Tsunade had never given her a chance to introduce herself. That had to be important, but Akane couldn't take the time to analyse.
"You're making her do busywork and she knows it," Akane said firmly. "Nobody cares about improving the trap arrays except Kagome, and maybe Hazō when he's bored, which he hardly ever is. Mari-sensei might hate her talents right now, but deep down she's proud of being the smart one while other people are better suited to grunt work. Pointless manual labour is only going to make her feel worse. So's getting herself dirty digging ditches all the time. She's vain, and there must be some way to play on that vanity to motivate her to start taking care of herself.
"I get why you don't want her to talk to people. I don't know enough about healing to say whether that's right. But not having people talk to
her is wrong. Kagome is a poor conversationalist, and if she's alone with him all day, she's going to feel isolated. You can't let someone be isolated when they're unhappy."

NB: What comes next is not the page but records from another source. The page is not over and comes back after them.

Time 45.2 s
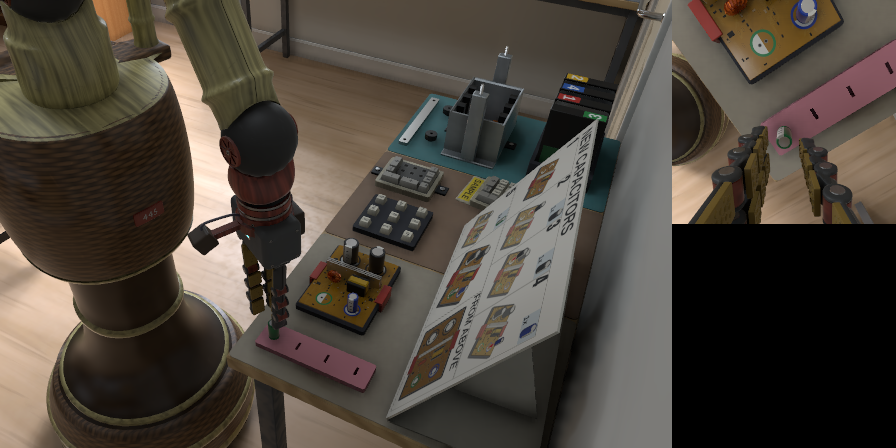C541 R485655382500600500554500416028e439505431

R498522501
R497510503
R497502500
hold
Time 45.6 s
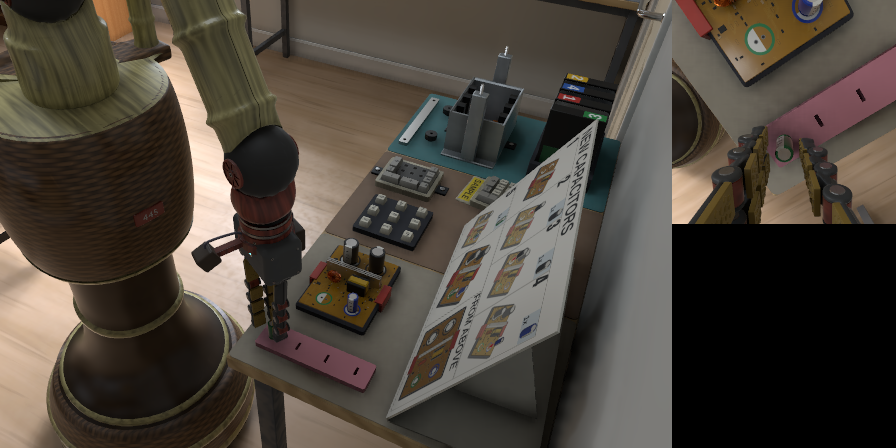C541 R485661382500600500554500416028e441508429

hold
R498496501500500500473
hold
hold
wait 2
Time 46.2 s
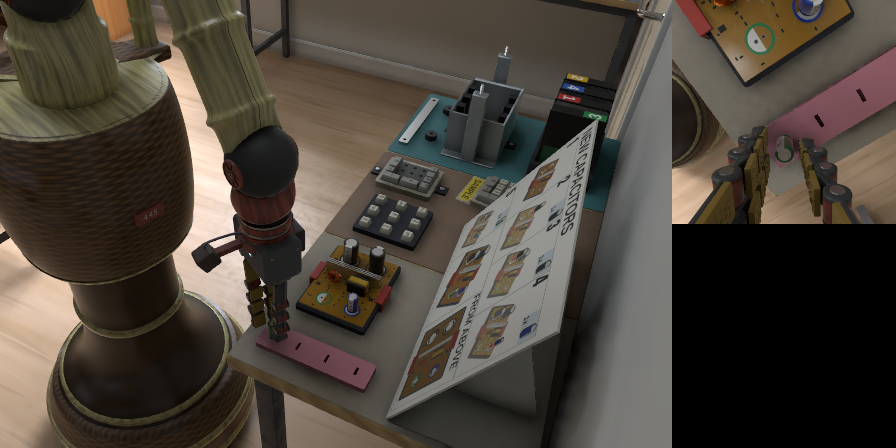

Tsunade picked up her mug and took a drink. "And your better idea is what, exactly?"
"I'd get her to build something useful, like a Lightning-style meditation garden, with the grey sand and the symbolically-placed rocks. I'd have to read up on how to make them, but it isn't complicated, and making one is supposed to be a form of meditation in itself. Every few years, the sages take them apart and start from scratch in order to keep their minds fresh. And I'd encourage people to talk to her when they're home and have a spare minute. Tell them how their day's going, give her news from outside the compound, share their worries—everything they'd talk about anyway. I'd come by every day I could."
"Mm-hmm. And supposing I tell you that you don't get to interfere with the doctor-patient relationship and had better back off while I'm feeling merciful?"
Akane had to channel the Spirit of Youth very, very hard.
"Then I will do all of the things I just said anyway."
Tsunade choked on her drink.
"Say that again."
"I will do all the things I just said anyway," Akane repeated. It was easier than the first time. "You're not in the chain of command, so you can't order me not to. If you're going to stop me… it'll have to be through force."
Technically, Tsunade could just ask the Hokage, but that would mean getting someone else to solve her problems for her. Akane was betting, with very high stakes, that Tsunade wouldn't be able to do it.
Tsunade was staring at her incredulously. "How much of a death wish do you have, girl?"
"I don't. But I don't have any leverage over you that I could use without hurting the people I love—and I have to do my best."
She met Tsunade's gaze. She wasn't strong enough to hold it for any length of time, but she only needed a few seconds.
"A day to celebrate Kagome's birthday. A day to read. A day to say goodbye to the others. After that, I'll come to the compound in the morning… and you do what you have to."
"December 17th," Tsunade said with a grim finality. "I'll be there."